Electrons drift slowly through a circuit carrying an electric current. As the electrons move they create a shift in the electrons pushing the electrons in front of them down the circuit; therefore despite the slow speed the moment an electrical circuit is switched on each of the electrical components (e.g. an LED or a resistor) receives current.

Electric Current is defined as the flow of charge through a conductive material. There are two types of electrical current:
Conventional Current is where current is considered to be the flow of positive charge from positive (e.g. 5V) to negative (0V) due to the negative electrons traveling in the opposite direction.
Electron Flow is the movement of electrons carrying a negative charge from negative to positive.
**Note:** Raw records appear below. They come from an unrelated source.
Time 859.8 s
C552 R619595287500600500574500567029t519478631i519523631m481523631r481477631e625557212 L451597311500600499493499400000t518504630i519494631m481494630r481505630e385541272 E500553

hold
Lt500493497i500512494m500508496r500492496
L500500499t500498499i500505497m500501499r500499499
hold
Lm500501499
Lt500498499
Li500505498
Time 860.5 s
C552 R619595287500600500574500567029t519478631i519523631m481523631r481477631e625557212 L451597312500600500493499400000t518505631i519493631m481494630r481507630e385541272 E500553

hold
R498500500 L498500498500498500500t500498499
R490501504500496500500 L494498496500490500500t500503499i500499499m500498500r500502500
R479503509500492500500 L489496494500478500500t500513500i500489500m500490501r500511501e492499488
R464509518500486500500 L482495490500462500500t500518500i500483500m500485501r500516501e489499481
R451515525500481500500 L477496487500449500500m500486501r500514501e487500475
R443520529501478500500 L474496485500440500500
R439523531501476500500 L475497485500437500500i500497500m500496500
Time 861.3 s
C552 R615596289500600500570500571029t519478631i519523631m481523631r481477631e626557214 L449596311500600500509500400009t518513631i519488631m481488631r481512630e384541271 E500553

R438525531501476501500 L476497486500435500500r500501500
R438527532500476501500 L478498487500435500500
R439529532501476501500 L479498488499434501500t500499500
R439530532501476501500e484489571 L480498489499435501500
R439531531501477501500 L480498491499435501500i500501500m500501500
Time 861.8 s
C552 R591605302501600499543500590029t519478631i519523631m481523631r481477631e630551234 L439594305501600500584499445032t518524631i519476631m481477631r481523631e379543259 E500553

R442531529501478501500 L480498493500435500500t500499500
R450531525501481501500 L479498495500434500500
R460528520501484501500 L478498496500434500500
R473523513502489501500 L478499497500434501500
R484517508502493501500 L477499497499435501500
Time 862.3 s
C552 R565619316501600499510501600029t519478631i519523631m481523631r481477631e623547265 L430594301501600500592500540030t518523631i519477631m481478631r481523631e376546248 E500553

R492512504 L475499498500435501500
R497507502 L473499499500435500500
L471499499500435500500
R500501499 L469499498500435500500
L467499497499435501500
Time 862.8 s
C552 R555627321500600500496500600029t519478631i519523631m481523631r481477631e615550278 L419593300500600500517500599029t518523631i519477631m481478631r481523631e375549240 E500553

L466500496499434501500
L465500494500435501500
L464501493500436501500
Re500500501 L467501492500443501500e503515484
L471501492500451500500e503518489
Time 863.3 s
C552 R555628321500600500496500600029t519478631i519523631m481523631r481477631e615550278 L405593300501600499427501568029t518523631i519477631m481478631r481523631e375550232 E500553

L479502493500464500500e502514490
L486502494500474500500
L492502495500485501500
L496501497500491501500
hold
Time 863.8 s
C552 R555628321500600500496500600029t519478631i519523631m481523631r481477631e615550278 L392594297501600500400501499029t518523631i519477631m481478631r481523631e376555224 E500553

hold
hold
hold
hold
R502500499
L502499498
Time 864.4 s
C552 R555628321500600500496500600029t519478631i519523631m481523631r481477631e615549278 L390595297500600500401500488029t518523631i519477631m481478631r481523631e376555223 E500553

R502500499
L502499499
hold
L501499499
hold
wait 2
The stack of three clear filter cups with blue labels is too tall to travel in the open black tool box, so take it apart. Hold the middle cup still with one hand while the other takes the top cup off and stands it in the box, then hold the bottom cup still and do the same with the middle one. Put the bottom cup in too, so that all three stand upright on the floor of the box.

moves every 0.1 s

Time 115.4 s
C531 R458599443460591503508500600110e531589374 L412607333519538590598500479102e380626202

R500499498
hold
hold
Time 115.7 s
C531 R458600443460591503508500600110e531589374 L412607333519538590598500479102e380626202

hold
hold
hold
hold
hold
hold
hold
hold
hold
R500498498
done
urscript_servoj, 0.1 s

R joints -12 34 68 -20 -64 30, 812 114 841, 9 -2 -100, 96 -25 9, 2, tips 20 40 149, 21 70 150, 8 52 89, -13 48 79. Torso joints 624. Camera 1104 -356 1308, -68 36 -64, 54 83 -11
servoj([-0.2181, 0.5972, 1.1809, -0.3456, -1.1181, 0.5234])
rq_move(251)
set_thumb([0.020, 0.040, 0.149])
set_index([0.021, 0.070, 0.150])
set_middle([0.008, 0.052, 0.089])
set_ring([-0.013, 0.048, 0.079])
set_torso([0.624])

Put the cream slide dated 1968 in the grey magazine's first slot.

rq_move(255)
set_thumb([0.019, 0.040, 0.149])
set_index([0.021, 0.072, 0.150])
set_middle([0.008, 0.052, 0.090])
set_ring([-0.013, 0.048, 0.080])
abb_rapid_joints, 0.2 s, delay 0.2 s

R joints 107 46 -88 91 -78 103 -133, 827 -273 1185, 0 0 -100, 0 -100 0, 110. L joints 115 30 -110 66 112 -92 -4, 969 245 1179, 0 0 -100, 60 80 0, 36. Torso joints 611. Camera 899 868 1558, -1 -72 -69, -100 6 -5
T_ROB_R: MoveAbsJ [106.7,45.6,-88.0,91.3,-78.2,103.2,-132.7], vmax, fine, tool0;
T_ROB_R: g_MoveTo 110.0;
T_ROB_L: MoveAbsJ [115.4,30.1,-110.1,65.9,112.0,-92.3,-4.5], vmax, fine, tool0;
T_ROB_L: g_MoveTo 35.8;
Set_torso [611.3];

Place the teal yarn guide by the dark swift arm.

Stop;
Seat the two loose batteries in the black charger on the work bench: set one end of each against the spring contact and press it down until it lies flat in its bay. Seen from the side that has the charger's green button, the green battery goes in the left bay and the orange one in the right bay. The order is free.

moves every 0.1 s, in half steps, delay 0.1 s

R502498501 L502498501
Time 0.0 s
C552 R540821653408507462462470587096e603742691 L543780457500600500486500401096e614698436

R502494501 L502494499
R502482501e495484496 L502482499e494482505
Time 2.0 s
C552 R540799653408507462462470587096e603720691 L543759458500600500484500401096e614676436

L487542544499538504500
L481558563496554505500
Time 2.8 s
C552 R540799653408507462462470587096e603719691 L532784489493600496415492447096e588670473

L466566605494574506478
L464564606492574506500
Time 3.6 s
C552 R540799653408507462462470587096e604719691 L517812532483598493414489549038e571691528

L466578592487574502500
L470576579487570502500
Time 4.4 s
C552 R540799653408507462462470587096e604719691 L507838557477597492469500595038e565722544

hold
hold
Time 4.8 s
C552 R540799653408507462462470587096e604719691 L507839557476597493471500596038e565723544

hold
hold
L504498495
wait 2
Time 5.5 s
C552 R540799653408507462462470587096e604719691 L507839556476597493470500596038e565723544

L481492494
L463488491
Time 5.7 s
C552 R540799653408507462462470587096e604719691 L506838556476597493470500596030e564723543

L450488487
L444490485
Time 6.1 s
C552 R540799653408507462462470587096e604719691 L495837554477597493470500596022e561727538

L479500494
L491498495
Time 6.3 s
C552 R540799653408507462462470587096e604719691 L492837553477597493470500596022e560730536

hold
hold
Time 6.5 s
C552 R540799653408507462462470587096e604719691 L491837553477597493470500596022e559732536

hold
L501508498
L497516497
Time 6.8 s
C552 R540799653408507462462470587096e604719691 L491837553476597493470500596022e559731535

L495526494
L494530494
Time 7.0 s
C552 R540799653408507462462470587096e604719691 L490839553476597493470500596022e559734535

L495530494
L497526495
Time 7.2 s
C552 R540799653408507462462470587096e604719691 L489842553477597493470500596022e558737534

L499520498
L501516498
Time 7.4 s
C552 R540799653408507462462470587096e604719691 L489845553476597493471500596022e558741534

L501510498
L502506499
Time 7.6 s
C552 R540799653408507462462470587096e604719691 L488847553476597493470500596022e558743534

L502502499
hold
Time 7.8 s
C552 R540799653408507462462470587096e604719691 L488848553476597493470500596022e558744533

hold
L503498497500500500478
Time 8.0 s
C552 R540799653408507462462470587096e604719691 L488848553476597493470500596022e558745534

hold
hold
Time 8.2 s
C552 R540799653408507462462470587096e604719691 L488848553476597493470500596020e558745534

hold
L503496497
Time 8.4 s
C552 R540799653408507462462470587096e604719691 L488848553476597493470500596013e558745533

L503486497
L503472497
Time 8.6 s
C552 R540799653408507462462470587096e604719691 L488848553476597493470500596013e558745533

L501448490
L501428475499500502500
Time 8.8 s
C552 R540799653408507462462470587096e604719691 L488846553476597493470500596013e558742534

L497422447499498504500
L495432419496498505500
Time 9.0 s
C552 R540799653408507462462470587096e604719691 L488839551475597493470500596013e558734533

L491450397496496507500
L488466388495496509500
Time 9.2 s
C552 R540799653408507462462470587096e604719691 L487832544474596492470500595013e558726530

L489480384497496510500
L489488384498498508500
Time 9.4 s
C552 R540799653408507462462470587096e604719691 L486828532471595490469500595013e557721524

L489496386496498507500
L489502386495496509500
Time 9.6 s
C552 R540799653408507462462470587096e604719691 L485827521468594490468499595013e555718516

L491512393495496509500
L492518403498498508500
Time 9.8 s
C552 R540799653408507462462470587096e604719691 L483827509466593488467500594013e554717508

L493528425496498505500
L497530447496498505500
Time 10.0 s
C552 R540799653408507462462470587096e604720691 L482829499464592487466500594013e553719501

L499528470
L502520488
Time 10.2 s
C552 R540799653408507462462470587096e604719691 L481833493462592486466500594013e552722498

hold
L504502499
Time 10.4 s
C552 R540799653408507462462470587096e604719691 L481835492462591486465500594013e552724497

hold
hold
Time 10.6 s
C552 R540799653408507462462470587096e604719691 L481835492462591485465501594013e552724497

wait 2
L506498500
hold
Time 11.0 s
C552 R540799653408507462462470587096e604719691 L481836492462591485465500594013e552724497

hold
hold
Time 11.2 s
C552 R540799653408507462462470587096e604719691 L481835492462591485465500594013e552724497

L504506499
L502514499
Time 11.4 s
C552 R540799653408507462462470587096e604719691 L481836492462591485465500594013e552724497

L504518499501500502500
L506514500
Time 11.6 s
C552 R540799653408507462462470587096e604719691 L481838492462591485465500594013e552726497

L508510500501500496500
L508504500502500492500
When there is no current electrons move randomly about the material causing no net drift.
When current is present (despite still moving randomly) the general drift of electrons is in a specific direction (towards negative).

Amperes (Amps) - Current is measured in Amperes (A) measuring the amount of electric current through a point per unit of time. 1A=1Cs-1

Electric Charge is the total amount of current that is supplied over a certain period of time. It can be defined with the following equation:
Q=It (charge = current x time)

Coulombs - Charge is measured in coulombs (C) - 1C if the total charge supplied by a current of 1A in a time of 1s.

Kirchhoff's Law: "The sum of the currents entering any junction is always equal to the sum of the currents leaving the junction."
Note: Charge will be conserved throughout the circuit.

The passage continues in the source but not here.